I have always been dead against the idea of revolution, for many reasons. I do not think a revolution is possible in Britain. Firstly, because the people have too much sense; secondly, because the people are by nature patient and kindly; thirdly, because the people are too free to make force needful.

I do not think a revolution is advisable. Because, firstly, it would be almost sure to fail; secondly, if it did not fail it would put the worst kind of men into power, and would destroy order and method before it was ready to replace them; thirdly, because a State built up on force is very likely to succumb to fraud; so that after great bloodshed, trouble, labour, and loss the people would almost surely slip down into worse evils than those against which they had fought, and would find that they had suffered and sinned in vain.
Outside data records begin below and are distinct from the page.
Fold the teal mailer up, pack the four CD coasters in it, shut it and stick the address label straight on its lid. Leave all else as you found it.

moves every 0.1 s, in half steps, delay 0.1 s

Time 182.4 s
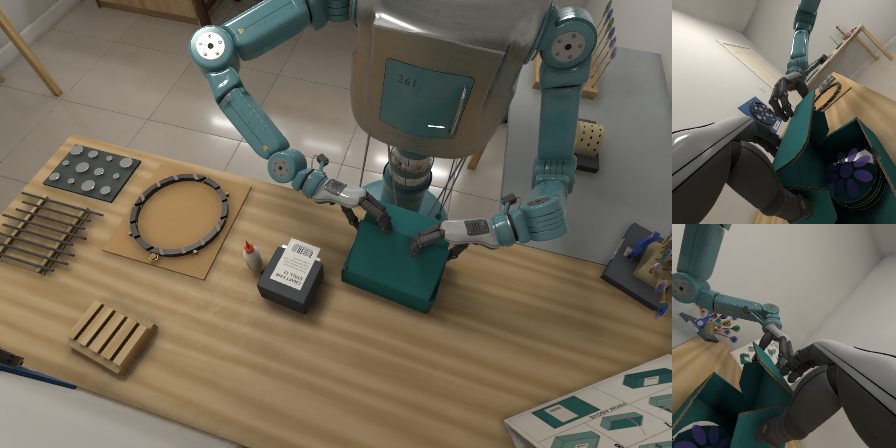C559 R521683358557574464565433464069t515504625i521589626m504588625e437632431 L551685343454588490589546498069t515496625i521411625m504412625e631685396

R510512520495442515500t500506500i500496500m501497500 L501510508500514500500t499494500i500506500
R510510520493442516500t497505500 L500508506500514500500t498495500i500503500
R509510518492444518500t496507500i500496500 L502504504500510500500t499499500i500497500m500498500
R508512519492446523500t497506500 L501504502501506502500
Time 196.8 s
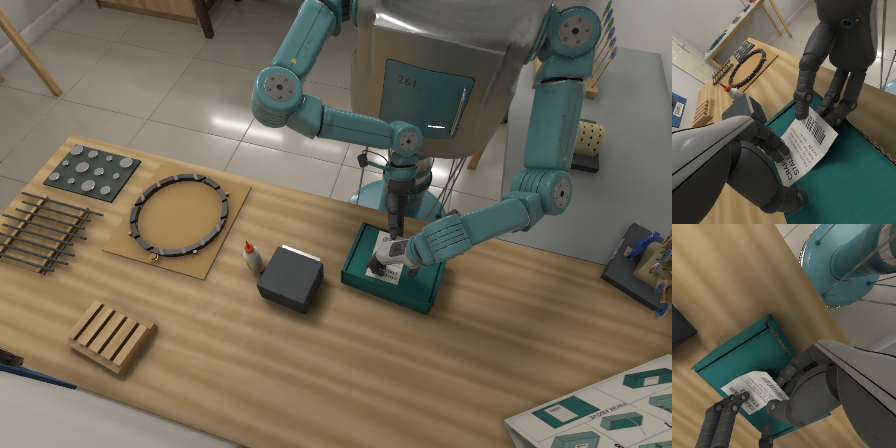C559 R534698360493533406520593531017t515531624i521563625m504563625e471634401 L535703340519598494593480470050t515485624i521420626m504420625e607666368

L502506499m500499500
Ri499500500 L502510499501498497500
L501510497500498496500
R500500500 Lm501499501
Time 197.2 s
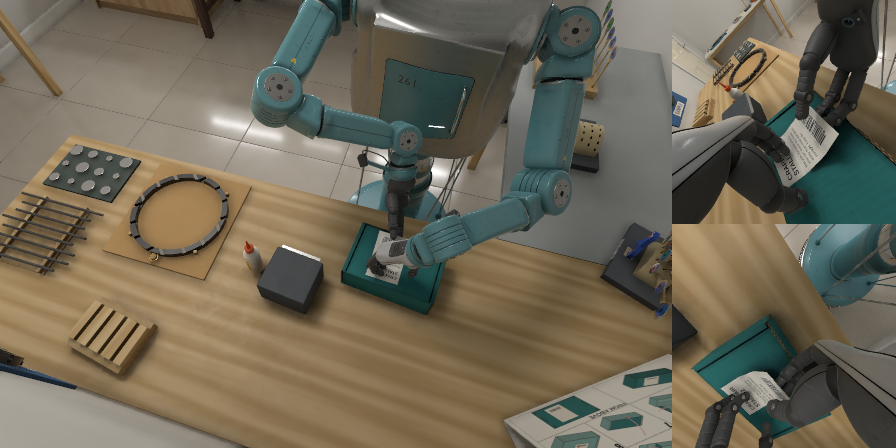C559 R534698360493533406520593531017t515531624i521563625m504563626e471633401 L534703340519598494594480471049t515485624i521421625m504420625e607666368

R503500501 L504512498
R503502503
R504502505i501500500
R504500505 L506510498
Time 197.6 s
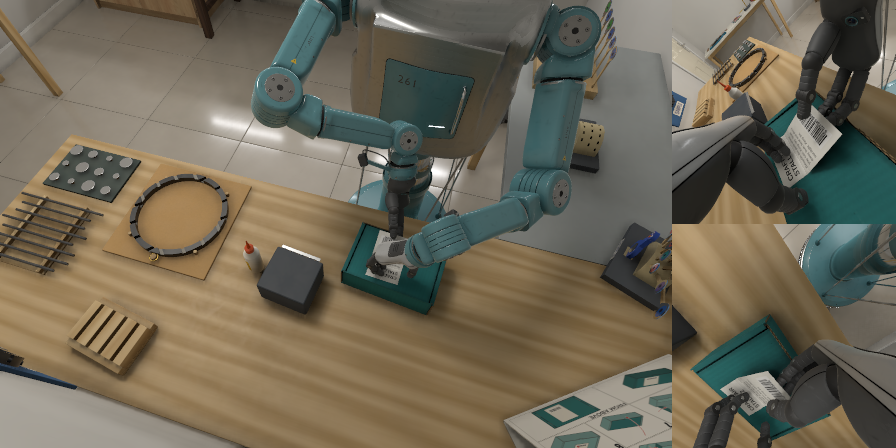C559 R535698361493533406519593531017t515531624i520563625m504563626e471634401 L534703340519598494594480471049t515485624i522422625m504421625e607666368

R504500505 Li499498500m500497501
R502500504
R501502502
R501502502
I do not believe in force, and I do not believe in haste. What we want is reason and right; and we can only hope to get reason and right by right and reasonable means.

The men who would come to the top in a civil war would be fighters and strivers; they would not be the kind of men to wisely model and patiently and justly rule or lead a new State. Your barricade man may be very useful—at the barricades; but when the fighting is over, and his work is done, he may be a great danger, for he is not the man, usually, to stand aside and make way for the builders to replace by right laws the wrong laws which his arms have destroyed.

Revolution by force of arms is not desirable nor feasible; but there is another kind of revolution from which we hope great things. This is a revolution of thought. Let us once get the people, or a big majority of the people, to understand Socialism, to believe in Socialism, and to work for Socialism, and the real revolution is accomplished.

In a free country, such as ours, the almighty voice is the voice of public opinion. What the public believe in and demand has got to be given. Who is to refuse? Neither King nor Parliament can stand against a united and resolute British people.

And do not suppose, either, that brute force, which is powerless to get good or to keep it, has power to resist it or destroy it. Neither truncheons nor bayonets can kill a truth. The sword and the cannon are impotent against the pen and the tongue.

Believe me, we can overcome the constable, the soldier, the Parliament man, the landlord, and the man of wealth, without shedding one drop of blood, or breaking one pane of glass, or losing one day's work.

Our real task is to win the trust and help of the people (I don't mean the workers only, but the British people), and the first thing to be done is to educate them—to teach them and tell them what we mean; to make quite clear to them what Socialism is, and what it is not.

One of the things it is not, is British imitation of the French Revolution. Our method is persuasion; our cause is justice; our weapons are the tongue and the pen.